I believe efforts to shield the young nisei during the internment and assimilate after didn’t allow for emotional vulnerability for the issei, impacting relations between generations in my family. My relatives encouraged me to participate in my culture from childhood, as they yearned for the opportunity when they were younger.
It was our duty as yonsei to learn the stories of the survivors of the internment. My parents welcomed open discussion in our family, but we rarely talked about the internment or what effect it had on the family. Sometimes it felt like the sansei in my family were “too busy” to reclaim their cultural identity, and that learning about our culture was simply a hobby, or something they could let fade. Bitterly writing my last name kanji in my homework wrong and erasing it yet again, I often silently wondered, “If it’s so important, why don’t you ask? Why are you comfortable not knowing?”.
It would have been validating to hear about my relatives’ struggles with identity, and the generational divide.

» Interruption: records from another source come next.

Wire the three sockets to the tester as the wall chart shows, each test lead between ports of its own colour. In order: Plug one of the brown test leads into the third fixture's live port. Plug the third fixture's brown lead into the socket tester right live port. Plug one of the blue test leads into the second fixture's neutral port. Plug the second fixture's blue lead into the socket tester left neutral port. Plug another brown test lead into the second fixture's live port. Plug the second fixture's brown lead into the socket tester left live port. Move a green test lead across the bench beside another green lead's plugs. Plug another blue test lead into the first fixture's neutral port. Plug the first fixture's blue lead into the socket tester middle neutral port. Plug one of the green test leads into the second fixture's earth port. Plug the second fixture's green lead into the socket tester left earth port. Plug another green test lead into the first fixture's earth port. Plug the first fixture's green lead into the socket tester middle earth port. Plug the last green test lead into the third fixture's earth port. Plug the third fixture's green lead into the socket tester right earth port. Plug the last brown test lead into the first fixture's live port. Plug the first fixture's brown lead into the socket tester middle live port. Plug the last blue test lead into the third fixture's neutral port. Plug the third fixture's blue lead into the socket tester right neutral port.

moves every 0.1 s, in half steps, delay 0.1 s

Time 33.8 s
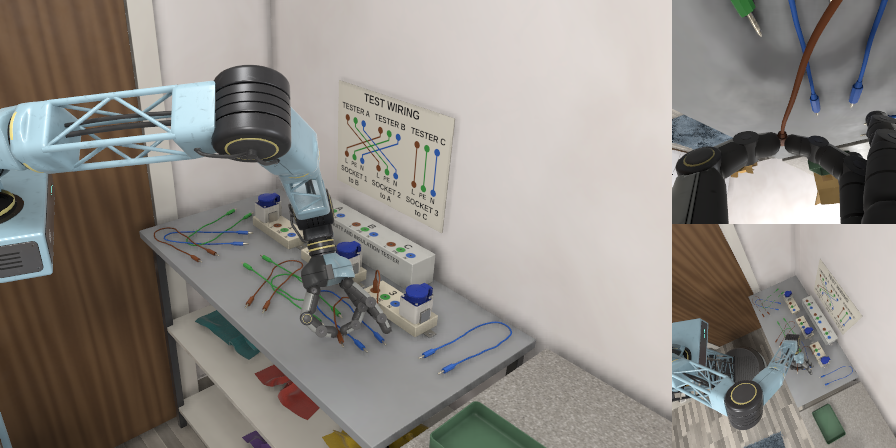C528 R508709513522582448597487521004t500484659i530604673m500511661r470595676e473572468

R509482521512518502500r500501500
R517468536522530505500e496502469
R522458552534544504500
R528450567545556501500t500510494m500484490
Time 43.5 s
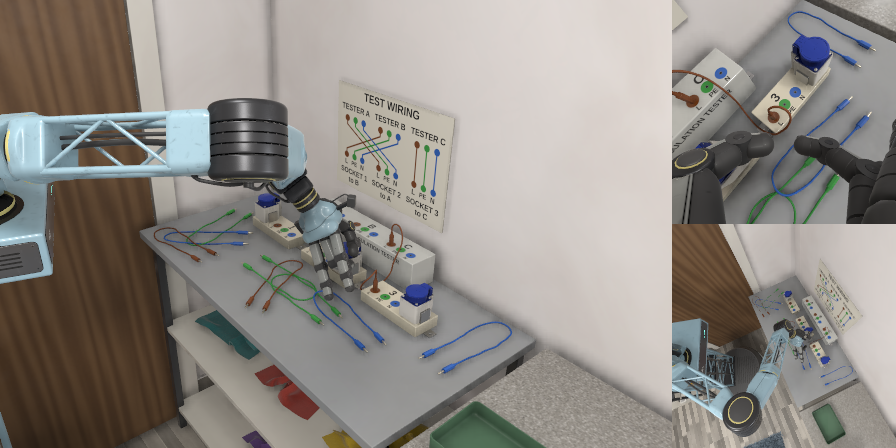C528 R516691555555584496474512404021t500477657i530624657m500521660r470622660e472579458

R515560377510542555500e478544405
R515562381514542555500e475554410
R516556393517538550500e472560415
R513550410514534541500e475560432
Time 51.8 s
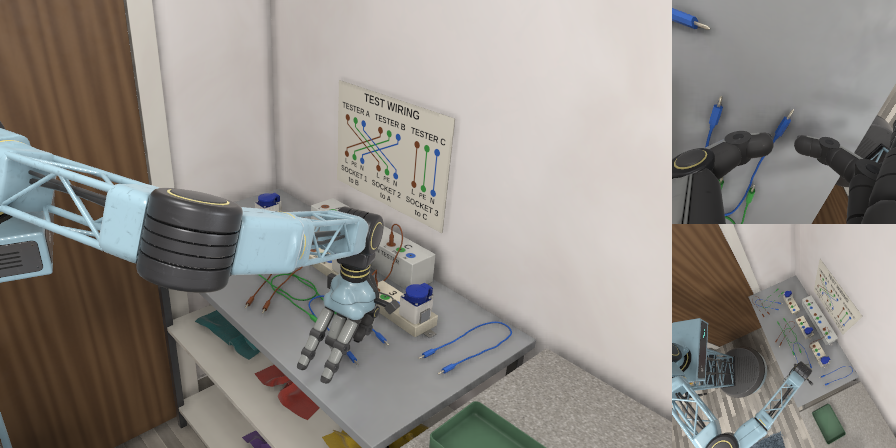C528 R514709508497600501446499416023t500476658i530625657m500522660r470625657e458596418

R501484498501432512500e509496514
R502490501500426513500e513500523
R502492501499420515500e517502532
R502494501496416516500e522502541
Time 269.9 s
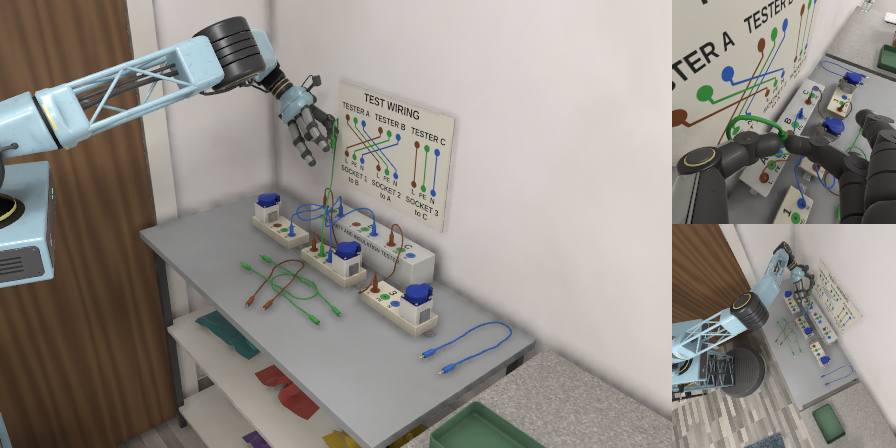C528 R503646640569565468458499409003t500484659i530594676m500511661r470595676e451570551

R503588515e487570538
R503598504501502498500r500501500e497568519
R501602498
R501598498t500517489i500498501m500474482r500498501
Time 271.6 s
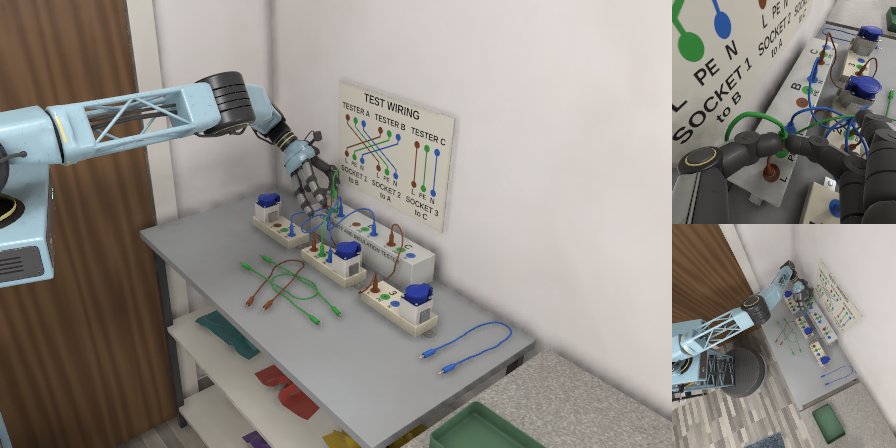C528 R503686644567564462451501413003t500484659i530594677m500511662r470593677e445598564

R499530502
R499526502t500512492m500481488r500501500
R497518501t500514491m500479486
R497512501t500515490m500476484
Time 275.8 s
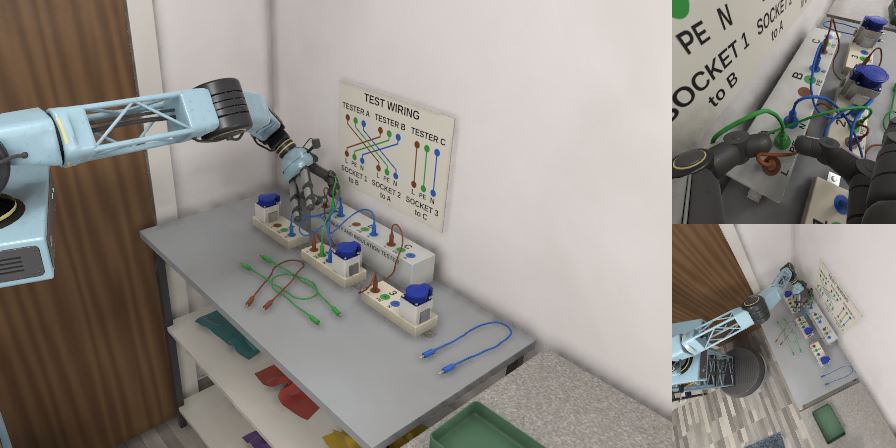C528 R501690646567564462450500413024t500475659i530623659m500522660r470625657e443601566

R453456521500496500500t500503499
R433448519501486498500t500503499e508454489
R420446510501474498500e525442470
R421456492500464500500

Learning about generational trauma, I realized my own need to make time to explore that, but recognize it as a privilege as well. Meeting other yonsei triggered my own introspection. I was emboldened to ask my family about some of our discussions, and realized they hadn’t taken the time to consider their own feelings or think of them as important to the continuing legacy of the issei. Every generation has had distinct struggles in coping with this shared trauma and the changes it brought to the community. I learned a lot from asking, but I also learned a lot from what they did not know.